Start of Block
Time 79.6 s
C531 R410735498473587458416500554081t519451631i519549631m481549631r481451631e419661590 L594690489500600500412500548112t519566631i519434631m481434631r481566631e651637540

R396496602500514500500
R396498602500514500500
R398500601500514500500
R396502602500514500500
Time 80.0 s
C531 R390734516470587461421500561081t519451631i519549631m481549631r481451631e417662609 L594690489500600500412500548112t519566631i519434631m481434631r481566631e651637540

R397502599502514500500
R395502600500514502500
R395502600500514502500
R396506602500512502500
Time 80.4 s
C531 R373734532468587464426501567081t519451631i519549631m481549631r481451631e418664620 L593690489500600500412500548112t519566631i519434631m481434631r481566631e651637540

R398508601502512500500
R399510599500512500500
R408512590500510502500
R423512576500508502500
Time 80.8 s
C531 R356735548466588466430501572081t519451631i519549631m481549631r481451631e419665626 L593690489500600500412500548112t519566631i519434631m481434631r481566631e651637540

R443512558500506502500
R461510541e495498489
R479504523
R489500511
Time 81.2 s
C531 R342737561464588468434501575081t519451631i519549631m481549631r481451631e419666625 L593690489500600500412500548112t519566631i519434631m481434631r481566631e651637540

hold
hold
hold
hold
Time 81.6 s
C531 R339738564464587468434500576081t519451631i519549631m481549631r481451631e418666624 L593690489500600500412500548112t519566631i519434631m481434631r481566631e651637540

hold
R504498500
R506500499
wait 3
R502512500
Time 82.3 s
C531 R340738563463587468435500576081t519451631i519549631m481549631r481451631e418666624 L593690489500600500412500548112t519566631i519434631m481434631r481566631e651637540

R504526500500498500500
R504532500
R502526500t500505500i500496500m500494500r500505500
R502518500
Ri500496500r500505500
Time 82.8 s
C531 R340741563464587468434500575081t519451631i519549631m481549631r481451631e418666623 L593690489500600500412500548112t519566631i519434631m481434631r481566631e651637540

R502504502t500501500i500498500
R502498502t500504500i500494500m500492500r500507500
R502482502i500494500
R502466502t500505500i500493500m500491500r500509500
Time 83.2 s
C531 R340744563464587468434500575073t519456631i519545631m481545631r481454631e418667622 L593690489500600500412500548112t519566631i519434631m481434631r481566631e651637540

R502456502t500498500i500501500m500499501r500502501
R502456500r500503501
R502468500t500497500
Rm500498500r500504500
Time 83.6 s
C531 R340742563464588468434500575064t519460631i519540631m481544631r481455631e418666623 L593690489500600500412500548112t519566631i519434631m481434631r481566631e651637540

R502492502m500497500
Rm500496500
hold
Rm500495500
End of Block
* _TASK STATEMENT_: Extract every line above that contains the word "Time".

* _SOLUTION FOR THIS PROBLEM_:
Time 79.6 s
Time 80.0 s
Time 80.4 s
Time 80.8 s
Time 81.2 s
Time 81.6 s
Time 82.3 s
Time 82.8 s
Time 83.2 s
Time 83.6 s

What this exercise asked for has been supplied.